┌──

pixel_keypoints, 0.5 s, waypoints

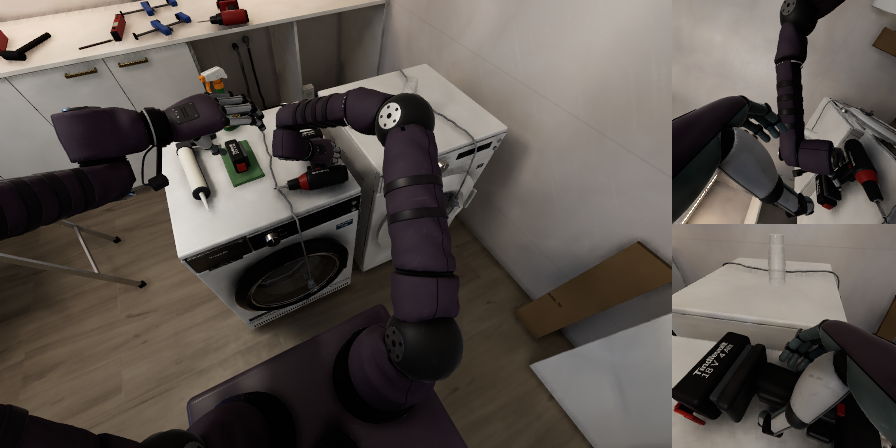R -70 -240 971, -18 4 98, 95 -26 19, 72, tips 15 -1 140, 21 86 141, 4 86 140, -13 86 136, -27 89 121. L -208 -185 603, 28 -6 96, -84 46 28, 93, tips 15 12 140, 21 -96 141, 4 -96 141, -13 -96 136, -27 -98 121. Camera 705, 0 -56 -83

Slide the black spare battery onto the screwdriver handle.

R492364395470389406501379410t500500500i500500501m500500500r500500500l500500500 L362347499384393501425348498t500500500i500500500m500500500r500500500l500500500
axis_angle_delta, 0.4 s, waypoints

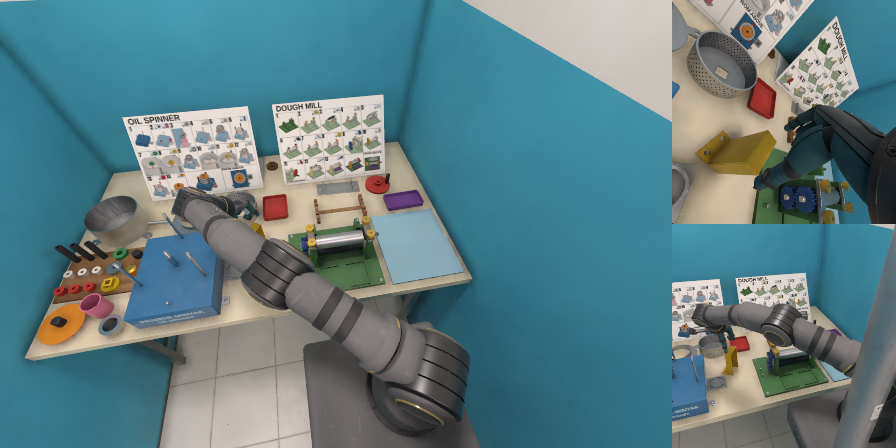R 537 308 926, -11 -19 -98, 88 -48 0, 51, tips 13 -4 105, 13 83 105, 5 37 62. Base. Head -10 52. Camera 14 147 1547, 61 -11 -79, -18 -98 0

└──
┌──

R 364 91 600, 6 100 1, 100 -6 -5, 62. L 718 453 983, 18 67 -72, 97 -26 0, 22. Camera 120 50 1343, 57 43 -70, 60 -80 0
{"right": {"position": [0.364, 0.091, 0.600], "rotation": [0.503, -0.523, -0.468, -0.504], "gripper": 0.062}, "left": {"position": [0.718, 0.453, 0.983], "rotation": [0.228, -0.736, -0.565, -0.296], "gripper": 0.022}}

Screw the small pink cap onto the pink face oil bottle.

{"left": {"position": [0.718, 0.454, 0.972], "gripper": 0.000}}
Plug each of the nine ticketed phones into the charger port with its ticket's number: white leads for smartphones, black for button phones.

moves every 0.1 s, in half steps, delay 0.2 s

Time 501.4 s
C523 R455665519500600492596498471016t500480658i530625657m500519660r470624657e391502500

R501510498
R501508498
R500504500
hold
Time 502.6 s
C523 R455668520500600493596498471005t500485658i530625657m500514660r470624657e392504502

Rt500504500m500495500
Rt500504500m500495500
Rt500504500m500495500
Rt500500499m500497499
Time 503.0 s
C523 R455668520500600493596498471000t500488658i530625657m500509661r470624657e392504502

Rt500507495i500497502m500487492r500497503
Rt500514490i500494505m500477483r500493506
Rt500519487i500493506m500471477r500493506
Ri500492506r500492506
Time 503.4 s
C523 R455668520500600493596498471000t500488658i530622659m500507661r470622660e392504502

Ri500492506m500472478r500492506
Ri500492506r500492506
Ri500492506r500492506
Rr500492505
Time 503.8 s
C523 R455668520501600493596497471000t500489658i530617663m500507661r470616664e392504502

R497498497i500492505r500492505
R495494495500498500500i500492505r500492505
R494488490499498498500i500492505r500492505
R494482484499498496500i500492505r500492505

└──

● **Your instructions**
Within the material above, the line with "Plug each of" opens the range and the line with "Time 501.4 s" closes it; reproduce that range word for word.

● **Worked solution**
Plug each of the nine ticketed phones into the charger port with its ticket's number: white leads for smartphones, black for button phones.

moves every 0.1 s, in half steps, delay 0.2 s

Time 501.4 s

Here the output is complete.